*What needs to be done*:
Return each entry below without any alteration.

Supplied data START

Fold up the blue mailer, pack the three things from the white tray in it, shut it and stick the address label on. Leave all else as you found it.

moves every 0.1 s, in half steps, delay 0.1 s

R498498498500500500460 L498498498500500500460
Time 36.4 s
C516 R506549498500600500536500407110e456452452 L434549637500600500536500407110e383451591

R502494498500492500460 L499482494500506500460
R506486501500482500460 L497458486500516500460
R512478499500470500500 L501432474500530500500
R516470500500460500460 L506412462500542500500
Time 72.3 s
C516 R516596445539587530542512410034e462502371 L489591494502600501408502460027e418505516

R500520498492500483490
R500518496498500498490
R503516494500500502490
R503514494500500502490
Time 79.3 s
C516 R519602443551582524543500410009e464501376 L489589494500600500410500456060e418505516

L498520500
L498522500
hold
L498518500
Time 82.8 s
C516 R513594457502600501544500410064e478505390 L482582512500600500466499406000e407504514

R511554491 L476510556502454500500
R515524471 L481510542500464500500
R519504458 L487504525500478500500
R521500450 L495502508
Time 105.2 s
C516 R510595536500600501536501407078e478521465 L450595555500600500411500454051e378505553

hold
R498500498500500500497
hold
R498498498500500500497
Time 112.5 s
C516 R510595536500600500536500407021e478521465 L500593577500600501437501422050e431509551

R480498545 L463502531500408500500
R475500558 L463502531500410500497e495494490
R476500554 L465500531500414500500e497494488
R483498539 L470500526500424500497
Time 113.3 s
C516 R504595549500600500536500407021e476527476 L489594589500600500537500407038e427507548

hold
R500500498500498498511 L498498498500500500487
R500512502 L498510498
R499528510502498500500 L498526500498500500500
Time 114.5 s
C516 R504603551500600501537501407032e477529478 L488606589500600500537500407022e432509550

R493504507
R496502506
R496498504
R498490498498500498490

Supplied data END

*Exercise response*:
Fold up the blue mailer, pack the three things from the white tray in it, shut it and stick the address label on. Leave all else as you found it.

moves every 0.1 s, in half steps, delay 0.1 s

R498498498500500500460 L498498498500500500460
Time 36.4 s
C516 R506549498500600500536500407110e456452452 L434549637500600500536500407110e383451591

R502494498500492500460 L499482494500506500460
R506486501500482500460 L497458486500516500460
R512478499500470500500 L501432474500530500500
R516470500500460500460 L506412462500542500500
Time 72.3 s
C516 R516596445539587530542512410034e462502371 L489591494502600501408502460027e418505516

R500520498492500483490
R500518496498500498490
R503516494500500502490
R503514494500500502490
Time 79.3 s
C516 R519602443551582524543500410009e464501376 L489589494500600500410500456060e418505516

L498520500
L498522500
hold
L498518500
Time 82.8 s
C516 R513594457502600501544500410064e478505390 L482582512500600500466499406000e407504514

R511554491 L476510556502454500500
R515524471 L481510542500464500500
R519504458 L487504525500478500500
R521500450 L495502508
Time 105.2 s
C516 R510595536500600501536501407078e478521465 L450595555500600500411500454051e378505553

hold
R498500498500500500497
hold
R498498498500500500497
Time 112.5 s
C516 R510595536500600500536500407021e478521465 L500593577500600501437501422050e431509551

R480498545 L463502531500408500500
R475500558 L463502531500410500497e495494490
R476500554 L465500531500414500500e497494488
R483498539 L470500526500424500497
Time 113.3 s
C516 R504595549500600500536500407021e476527476 L489594589500600500537500407038e427507548

hold
R500500498500498498511 L498498498500500500487
R500512502 L498510498
R499528510502498500500 L498526500498500500500
Time 114.5 s
C516 R504603551500600501537501407032e477529478 L488606589500600500537500407022e432509550

R493504507
R496502506
R496498504
R498490498498500498490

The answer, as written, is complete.